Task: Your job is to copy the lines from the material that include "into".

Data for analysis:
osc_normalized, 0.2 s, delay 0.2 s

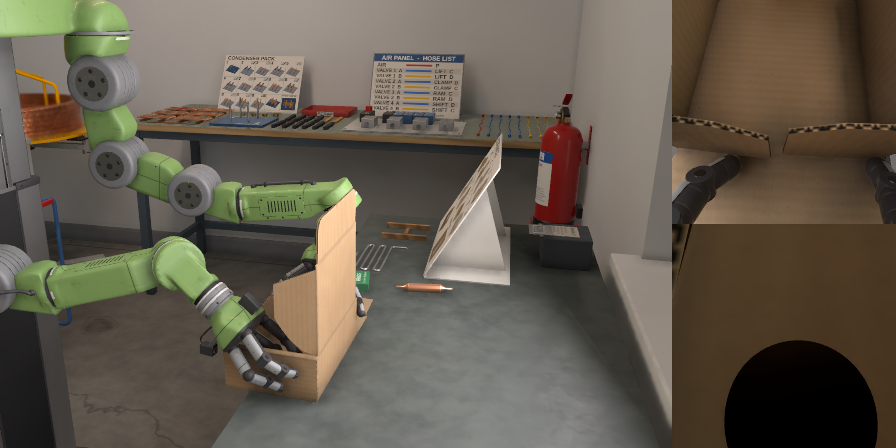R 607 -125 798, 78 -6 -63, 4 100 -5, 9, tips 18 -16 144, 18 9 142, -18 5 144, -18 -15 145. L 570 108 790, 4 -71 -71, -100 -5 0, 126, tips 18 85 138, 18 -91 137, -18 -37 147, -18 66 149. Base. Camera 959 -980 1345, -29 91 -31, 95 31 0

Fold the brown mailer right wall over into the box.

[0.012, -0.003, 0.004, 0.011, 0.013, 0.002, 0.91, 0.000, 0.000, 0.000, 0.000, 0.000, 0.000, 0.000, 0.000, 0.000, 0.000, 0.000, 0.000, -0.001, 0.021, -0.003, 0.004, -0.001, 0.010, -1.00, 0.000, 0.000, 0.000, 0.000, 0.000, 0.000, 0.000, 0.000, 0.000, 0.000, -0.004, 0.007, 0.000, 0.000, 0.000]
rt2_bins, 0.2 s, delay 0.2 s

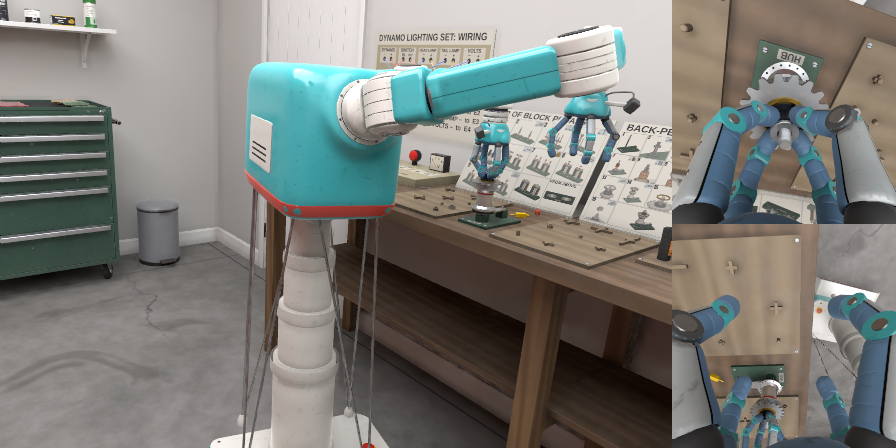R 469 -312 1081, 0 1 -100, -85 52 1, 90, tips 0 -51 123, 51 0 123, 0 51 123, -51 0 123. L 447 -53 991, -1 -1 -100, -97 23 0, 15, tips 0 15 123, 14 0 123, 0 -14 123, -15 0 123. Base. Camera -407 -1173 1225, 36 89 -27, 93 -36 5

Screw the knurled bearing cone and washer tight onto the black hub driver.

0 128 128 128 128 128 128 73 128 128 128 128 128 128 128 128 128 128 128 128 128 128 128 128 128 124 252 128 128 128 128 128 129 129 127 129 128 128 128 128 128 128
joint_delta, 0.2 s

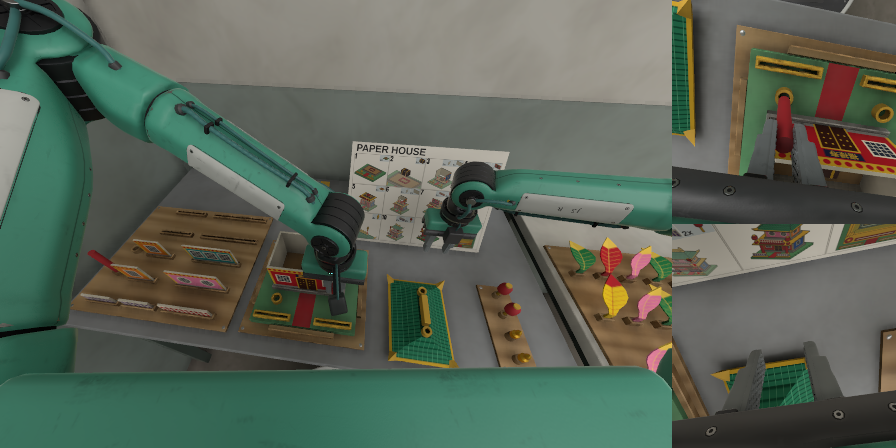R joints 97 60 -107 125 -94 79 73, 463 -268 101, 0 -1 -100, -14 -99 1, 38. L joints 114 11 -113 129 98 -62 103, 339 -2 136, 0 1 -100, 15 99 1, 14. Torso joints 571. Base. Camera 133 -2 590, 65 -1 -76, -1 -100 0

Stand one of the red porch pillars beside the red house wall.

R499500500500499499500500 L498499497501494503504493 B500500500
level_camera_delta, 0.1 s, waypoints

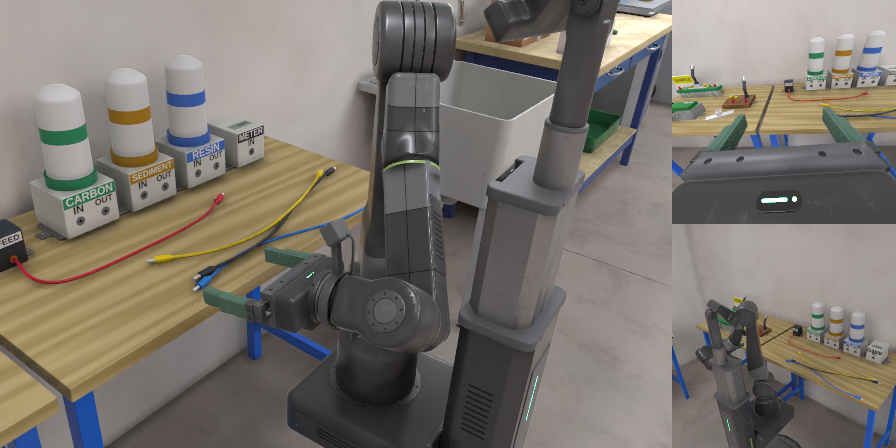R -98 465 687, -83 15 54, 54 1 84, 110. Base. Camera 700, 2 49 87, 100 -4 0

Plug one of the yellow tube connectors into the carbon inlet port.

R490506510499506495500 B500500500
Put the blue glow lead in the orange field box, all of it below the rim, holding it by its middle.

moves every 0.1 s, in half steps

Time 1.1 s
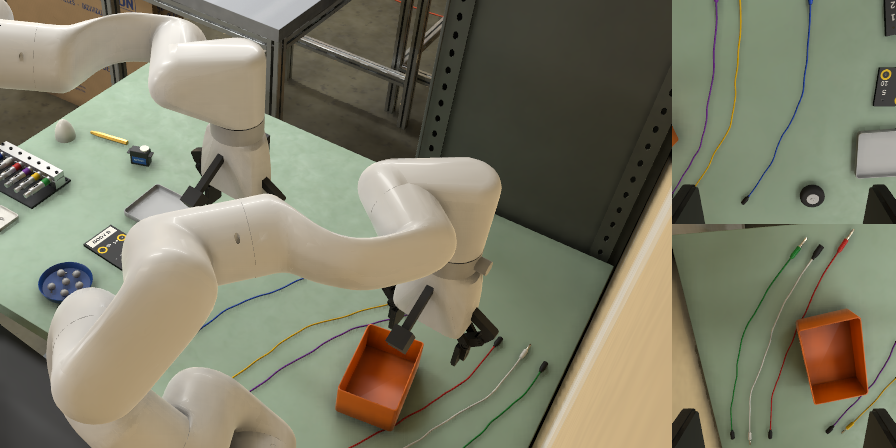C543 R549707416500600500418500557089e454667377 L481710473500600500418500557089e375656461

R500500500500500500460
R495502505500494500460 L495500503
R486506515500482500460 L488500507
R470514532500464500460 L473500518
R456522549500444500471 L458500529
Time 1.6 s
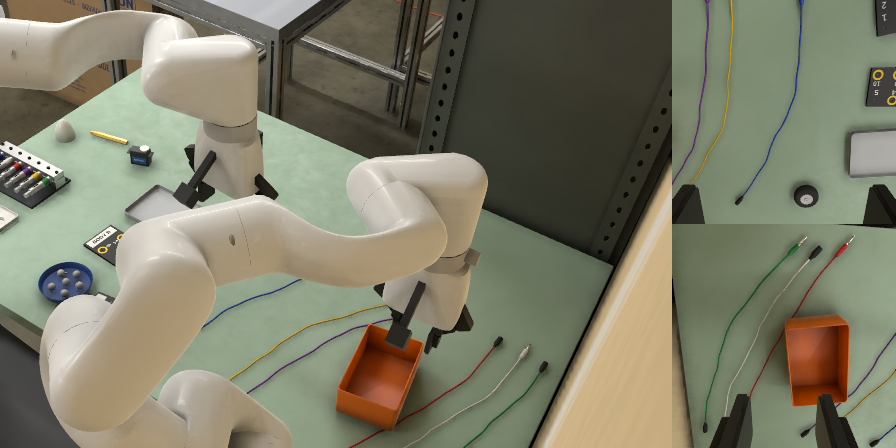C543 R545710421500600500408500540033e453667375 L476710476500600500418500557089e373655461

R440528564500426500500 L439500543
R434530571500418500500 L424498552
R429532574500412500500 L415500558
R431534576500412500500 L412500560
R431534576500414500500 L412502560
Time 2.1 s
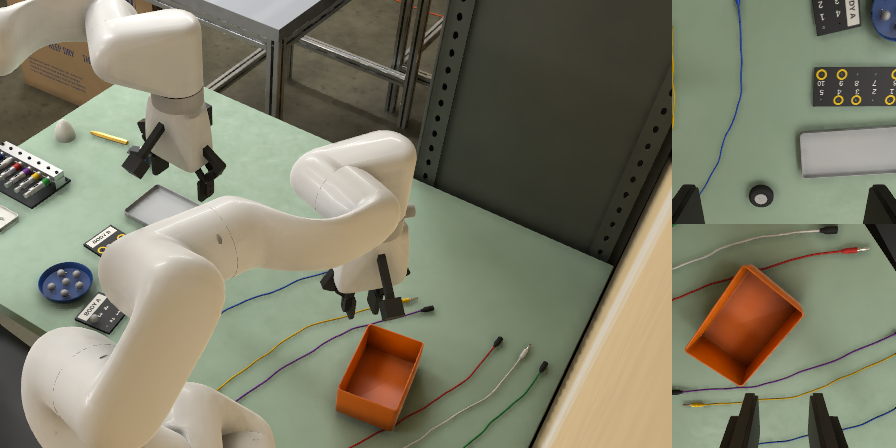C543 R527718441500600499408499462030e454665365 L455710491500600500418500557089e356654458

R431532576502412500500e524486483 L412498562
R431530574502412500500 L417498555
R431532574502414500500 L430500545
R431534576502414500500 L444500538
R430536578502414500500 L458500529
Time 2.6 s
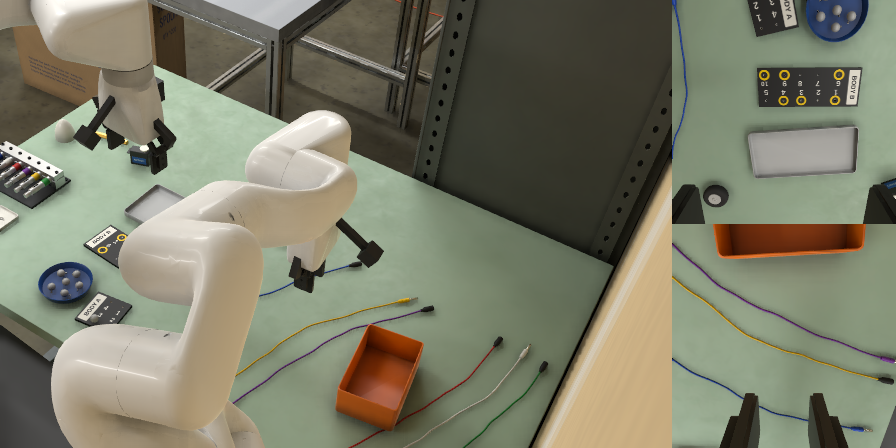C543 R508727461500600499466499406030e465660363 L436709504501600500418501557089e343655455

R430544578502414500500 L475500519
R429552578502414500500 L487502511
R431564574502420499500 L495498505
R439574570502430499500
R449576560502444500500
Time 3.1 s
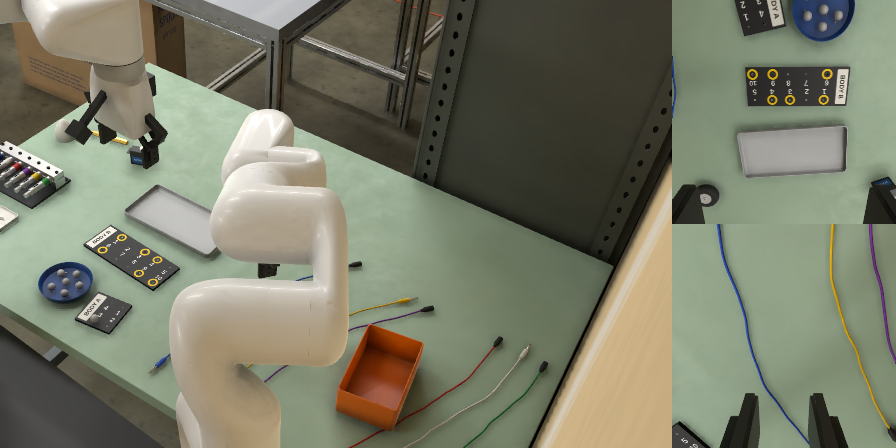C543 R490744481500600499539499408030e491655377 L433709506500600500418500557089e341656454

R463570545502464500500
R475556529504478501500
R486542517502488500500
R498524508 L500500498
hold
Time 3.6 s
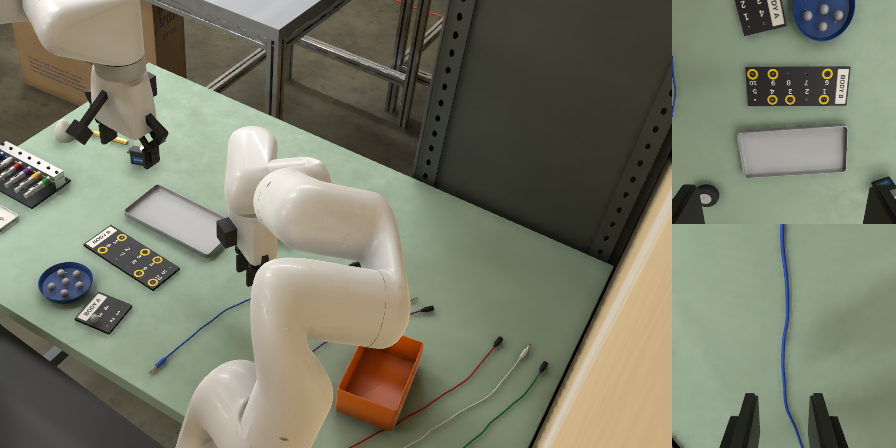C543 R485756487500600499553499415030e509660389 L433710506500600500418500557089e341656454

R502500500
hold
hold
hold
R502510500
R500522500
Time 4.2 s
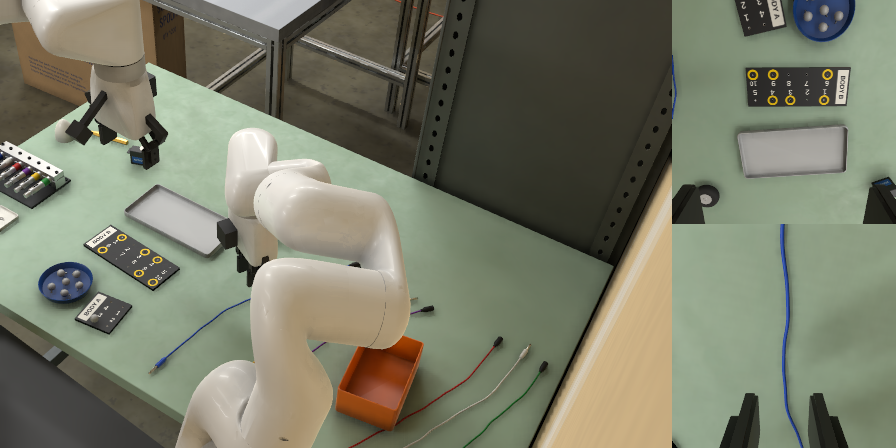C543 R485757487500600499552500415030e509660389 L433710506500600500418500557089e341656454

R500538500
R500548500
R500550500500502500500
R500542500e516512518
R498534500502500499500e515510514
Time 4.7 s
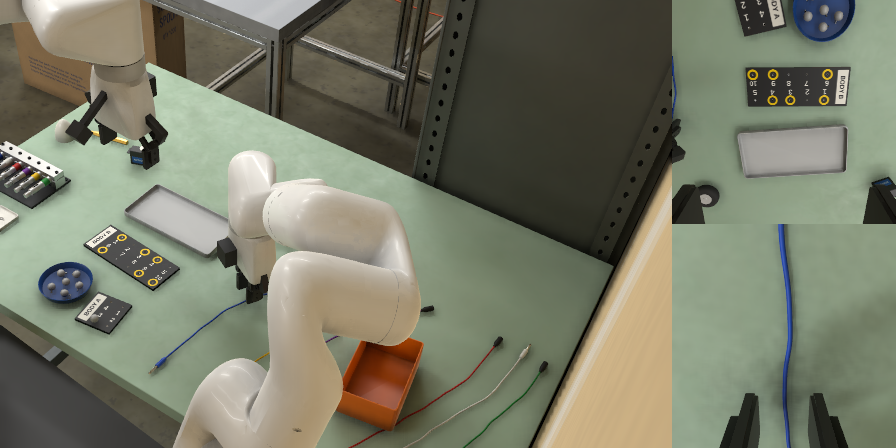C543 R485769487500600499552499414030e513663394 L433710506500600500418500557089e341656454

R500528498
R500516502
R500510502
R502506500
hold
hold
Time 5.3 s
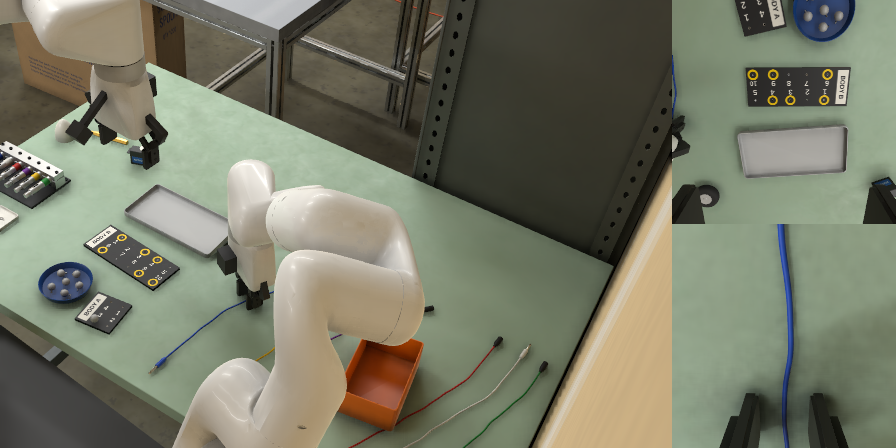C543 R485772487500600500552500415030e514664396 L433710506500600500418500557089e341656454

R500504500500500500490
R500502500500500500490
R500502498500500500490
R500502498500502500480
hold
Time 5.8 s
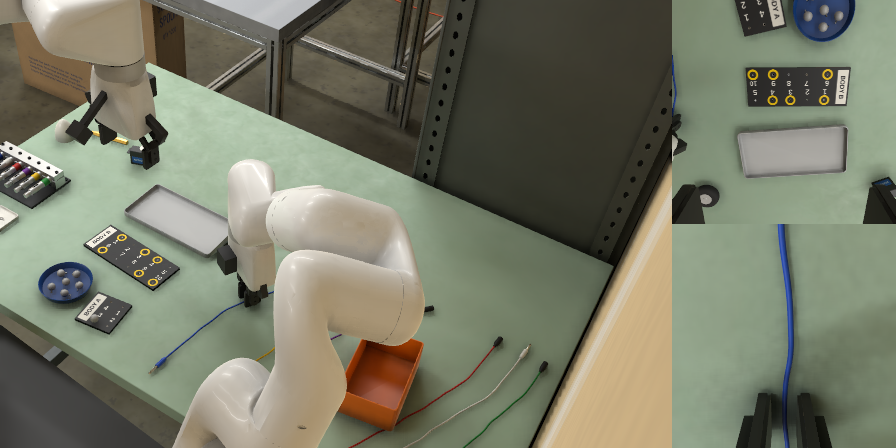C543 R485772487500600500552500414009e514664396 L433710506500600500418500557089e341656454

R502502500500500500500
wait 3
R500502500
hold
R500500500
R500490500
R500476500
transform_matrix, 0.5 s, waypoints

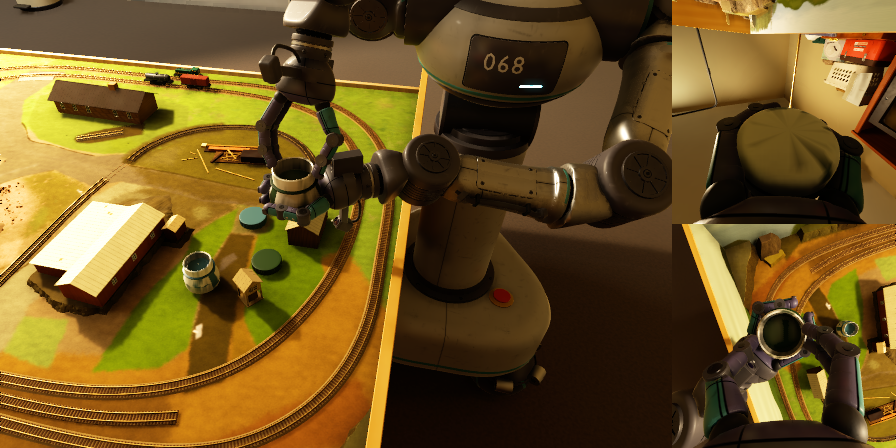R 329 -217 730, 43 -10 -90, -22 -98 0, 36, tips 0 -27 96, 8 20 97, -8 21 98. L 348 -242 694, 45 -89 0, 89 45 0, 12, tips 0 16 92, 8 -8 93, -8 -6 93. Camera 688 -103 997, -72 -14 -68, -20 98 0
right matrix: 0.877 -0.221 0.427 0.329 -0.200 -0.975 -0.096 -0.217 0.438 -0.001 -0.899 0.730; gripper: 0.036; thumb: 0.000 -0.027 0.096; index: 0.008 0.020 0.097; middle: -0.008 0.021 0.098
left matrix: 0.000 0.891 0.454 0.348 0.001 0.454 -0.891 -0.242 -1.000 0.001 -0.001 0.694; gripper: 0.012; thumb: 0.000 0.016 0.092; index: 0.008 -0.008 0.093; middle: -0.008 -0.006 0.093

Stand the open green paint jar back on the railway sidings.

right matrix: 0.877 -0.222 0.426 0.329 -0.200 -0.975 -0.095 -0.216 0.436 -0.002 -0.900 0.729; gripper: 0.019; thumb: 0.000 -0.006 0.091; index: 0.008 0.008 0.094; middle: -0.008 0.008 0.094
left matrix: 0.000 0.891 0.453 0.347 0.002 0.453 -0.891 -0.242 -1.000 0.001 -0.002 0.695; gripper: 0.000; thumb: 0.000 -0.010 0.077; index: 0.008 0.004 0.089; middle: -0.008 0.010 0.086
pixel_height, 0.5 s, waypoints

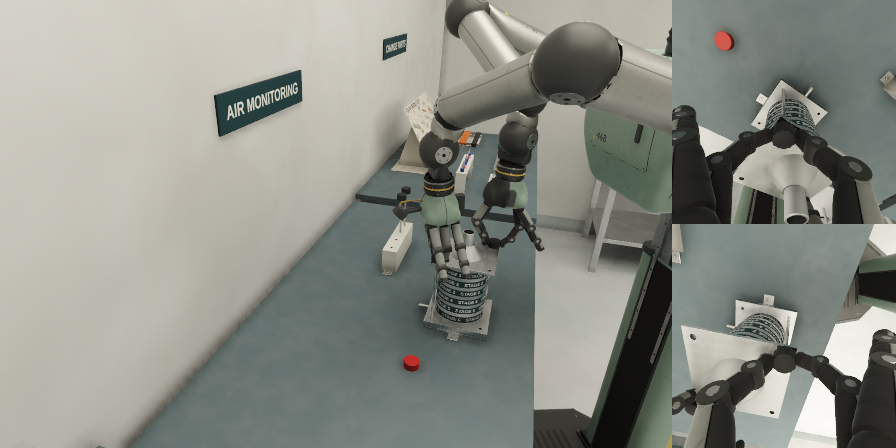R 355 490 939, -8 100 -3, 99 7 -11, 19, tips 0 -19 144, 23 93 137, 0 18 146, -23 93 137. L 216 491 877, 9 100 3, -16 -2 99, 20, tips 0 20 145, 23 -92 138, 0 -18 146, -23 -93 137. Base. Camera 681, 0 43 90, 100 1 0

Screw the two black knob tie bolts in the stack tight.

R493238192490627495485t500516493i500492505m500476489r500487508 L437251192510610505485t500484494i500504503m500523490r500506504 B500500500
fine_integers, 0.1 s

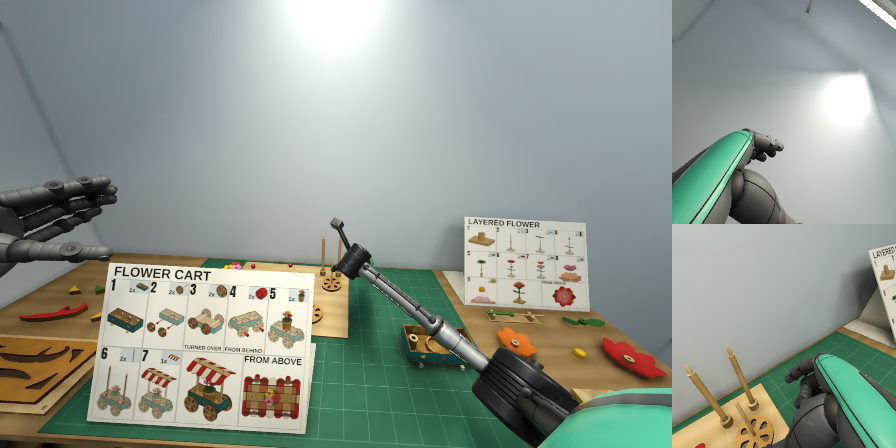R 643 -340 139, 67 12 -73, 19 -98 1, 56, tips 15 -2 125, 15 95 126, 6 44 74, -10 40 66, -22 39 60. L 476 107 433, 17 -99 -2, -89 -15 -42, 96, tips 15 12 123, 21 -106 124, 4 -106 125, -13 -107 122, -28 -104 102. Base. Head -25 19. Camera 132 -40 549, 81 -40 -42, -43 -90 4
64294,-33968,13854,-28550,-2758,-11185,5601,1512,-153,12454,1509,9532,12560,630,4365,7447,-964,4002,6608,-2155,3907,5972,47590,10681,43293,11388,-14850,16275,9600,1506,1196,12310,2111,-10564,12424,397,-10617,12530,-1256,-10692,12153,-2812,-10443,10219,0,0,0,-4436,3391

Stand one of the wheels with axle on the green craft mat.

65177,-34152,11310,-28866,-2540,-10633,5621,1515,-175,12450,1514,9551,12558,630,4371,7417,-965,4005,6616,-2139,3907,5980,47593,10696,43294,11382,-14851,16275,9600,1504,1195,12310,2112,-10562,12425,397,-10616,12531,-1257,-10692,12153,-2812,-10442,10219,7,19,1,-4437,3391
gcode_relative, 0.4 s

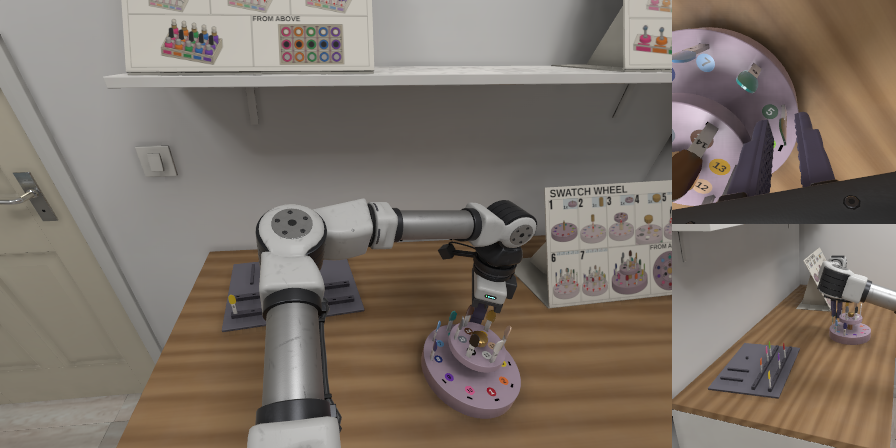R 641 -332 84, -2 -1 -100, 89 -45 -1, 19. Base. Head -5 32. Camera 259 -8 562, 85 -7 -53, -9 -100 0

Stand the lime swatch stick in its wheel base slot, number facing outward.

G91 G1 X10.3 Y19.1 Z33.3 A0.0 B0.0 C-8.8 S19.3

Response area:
Fold the brown mailer right wall over into the box.
Plug one of the yellow tube connectors into the carbon inlet port.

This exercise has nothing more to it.